By Margie
Davis '94M.A.
It had been a year of losses.
Deaths, divorce, disease, you name it. Just when I thought I
had nothing left to lose, came a letter from the city informing
me that it was purchasing my home to make room for a parking lot.
I tried to look at it philosophically. The unexpected windfall
would pay my tuition to nursing school. Still, it meant leaving
my home of 15 years.
The loss was especially devastating since over time I had transformed
a bare backyard into a tangle of gardens: herb, flower, vegetable
and even what I called my orchard, two heirloom apple trees. Those
I expected to be the most sympathetic, my fellow church members,
reacted to my complaints with testy impatience: "You got paid,
right?"
I found a house, a red cottage on two big lots. Plenty of room
for four dogs and three cats and gardening. Plenty of room to
expand the orchard.
While I was delivering boxes to the cottage, someone made off
with my apple trees. Someone dug up the tulip and daffodil beds,
taking every bulb.
Plans for a new garden were buried. I went to school, to the
hospital, and home. I stopped praying. Why bother? Nearly everything
I valued had been dug out of my life.
In the spring I began my psychiatric rotation. Students couldn't
do much for these patients, we were told. Just try to get them
to talk, get them to do the work they were here to do.

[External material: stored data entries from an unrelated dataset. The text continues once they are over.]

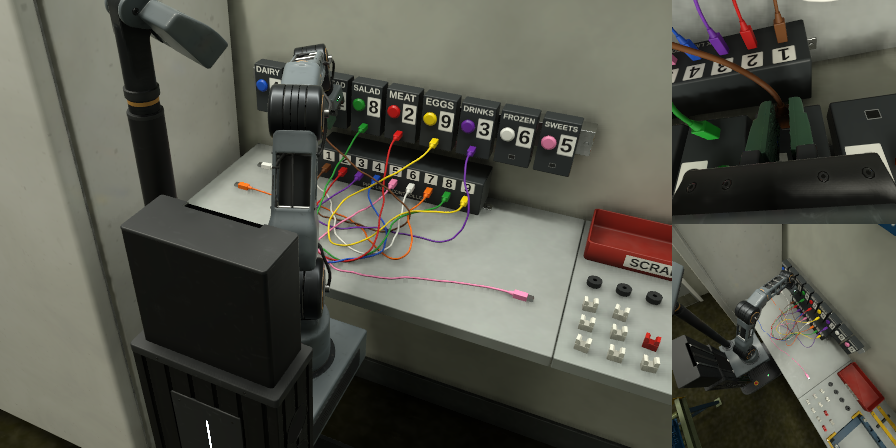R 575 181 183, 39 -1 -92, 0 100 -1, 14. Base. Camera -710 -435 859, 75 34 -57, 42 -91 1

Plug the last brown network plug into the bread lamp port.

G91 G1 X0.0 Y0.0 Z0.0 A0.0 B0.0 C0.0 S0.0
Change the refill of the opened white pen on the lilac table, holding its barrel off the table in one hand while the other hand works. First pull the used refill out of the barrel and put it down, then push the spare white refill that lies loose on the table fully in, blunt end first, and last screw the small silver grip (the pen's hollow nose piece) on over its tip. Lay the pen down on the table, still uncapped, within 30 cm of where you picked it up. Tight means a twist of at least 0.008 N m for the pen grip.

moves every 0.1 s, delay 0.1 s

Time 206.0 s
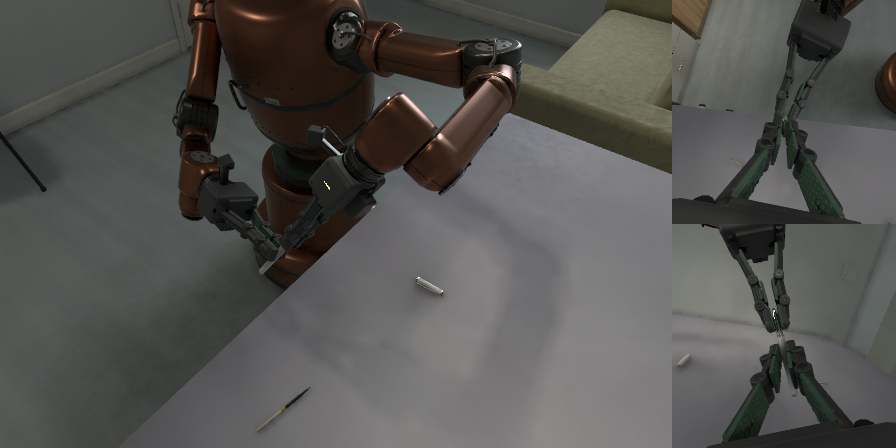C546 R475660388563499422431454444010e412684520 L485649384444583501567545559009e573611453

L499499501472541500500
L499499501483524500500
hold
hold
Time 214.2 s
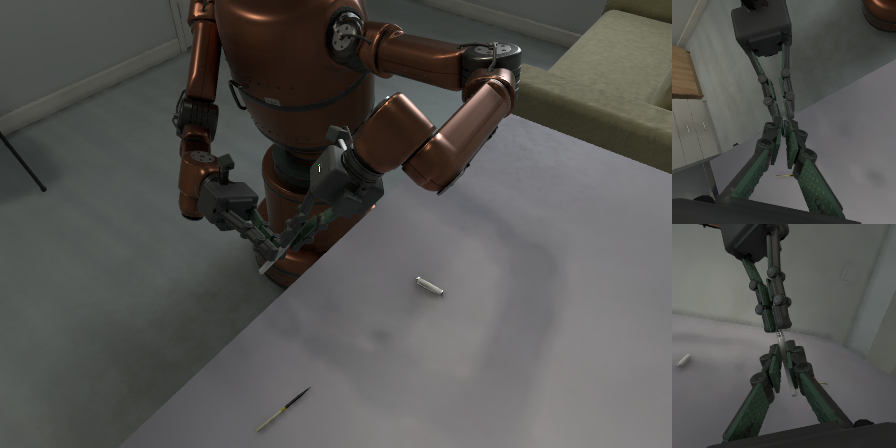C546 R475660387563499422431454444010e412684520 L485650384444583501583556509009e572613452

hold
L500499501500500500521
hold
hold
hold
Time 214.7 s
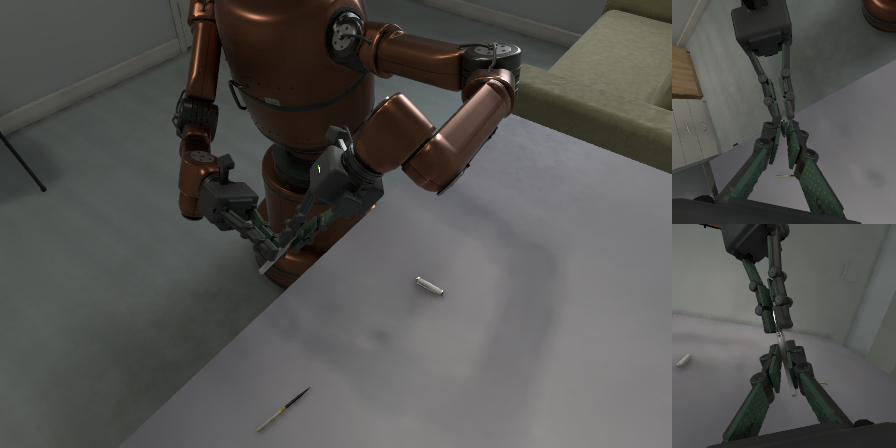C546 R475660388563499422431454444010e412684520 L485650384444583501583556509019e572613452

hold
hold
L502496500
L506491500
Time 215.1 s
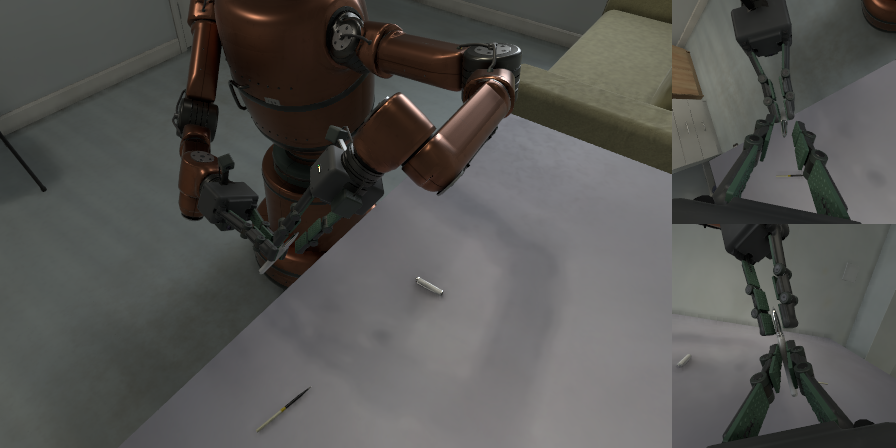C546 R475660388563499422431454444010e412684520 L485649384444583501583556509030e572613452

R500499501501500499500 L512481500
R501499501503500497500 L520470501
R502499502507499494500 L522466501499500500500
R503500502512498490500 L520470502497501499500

The patient assigned to me was a small, sad-eyed woman who frequently
sighed deeply. I didn't feel any more cheerful than she did; we
must have looked quite a pair.
As we spoke, a few facts emerged. Married only two years, she
was the ugly duckling in a family of high-flying swans. Her stepchildren
made fun of her, the mother-in-law criticized her, and her husband
urged her to make something of herself. The family, she said,
complained at the amount of time she spent in her gardens.
Gardens?
She had five.
She'd cleared the plots herself, connecting the gardens with
a series of stone pathways. Some of the stones she'd collected
from the surface of the land, others she'd dug up in the process
of preparing the plots for planting.
The gardening gave her plenty of time to think about her worthlessness.
"I know the problem is in me," she said but feared what she might
find if she looked too deeply. She put her hands over her chest.

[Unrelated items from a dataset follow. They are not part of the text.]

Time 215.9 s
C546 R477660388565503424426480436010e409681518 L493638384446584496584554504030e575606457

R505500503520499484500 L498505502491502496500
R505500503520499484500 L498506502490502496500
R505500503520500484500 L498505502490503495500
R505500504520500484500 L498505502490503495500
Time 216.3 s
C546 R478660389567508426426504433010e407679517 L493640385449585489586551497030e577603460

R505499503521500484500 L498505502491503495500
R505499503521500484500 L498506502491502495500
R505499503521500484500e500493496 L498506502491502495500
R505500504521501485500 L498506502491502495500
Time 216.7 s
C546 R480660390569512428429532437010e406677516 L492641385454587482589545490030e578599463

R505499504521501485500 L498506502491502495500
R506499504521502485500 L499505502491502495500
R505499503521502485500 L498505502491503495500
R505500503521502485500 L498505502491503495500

"There's something heavy laying here, like a rock. And if you
bring up one, then you have to bring up the next one and the next
one. I don't think that's what my family has in mind. They want
me to find something worthwhile to do."
Out of my own unhappy heart, inspiration struck. I held out
a fist, then relaxed it open. "The earth freezes in winter, then
thaws in spring, bringing rocks up to the surface. We dig them
up and haul them away because we can't plant our gardens until
the rocks are out of the way, right? Every year you think you
must have got them all out, but next spring there's a whole new
cartload. It's part of the natural cycle of life, growth, discovery,
death, even."
I told her about a book I used to read my nephew. A frog plants
a garden, then wears himself out trying to get the seeds to come
up. He yells, he sings, he reads to them. Nothing doing. The seeds
will come up, I'd tell my nephew, in seed time. Not too soon,
not too late, but when it's juuuuuuuust right.

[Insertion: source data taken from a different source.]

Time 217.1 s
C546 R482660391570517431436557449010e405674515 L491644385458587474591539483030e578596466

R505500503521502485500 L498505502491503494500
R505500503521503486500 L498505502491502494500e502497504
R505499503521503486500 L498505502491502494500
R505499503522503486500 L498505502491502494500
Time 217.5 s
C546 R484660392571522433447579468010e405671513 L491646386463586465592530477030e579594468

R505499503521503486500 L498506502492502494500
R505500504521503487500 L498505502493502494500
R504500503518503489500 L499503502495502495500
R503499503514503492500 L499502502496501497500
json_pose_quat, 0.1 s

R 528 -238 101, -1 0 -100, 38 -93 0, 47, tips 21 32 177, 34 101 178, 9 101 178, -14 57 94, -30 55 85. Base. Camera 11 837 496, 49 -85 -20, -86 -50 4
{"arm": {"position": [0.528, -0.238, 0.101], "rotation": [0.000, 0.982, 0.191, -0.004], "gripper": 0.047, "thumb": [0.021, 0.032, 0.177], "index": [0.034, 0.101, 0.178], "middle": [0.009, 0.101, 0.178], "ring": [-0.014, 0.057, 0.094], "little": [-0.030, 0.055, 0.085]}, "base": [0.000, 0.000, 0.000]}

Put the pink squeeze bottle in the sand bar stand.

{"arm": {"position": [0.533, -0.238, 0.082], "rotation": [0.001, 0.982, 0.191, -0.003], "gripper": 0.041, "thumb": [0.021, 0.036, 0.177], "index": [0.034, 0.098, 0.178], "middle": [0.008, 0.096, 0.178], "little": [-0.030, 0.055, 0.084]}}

I thought I'd forgotten that story.
My patient warmed to the idea of self-exploration as gardening.
When we parted she hugged me long and hard. By the time I returned
for my next assignment she had been discharged.
That April day I walked outside with the dogs. It was almost
too late to think about a garden, but once the first stones have
been brought to the surface and hauled away, once a plot has been
cleared, how can you not? There was never a time when I hadn't
had something in the ground. Never a time when I hadn't had something
that marked a place as my own. Never a year when I hadn't lived
in seed time.
Maybe a few herbs, I thought grudgingly. Nothing more, I just
wasn't up to it. I thought of my patient and her five gardens.
Well, now.
Maybe I could do a couple of tomatoes, a pepper or two. Sunflowers
would look nice in that corner. Corn. Cukes along the fence, and
here, along the pavement, a row of strawberries. Maybe, in time,
a couple of apple trees.
My dogs ran around me in big, loopy circles, happy to have me
outside at last. Odd I hadn't noticed before how nice bird feeders
would look here in this pine outside my front room. Funny I hadn't
really noticed the pine before.
From the back of the garage I hauled out my wheelbarrow, my
shovel, my garden gloves. Then I got down to the work I was here
to do.
Margie Davis is a writer living in South Bend.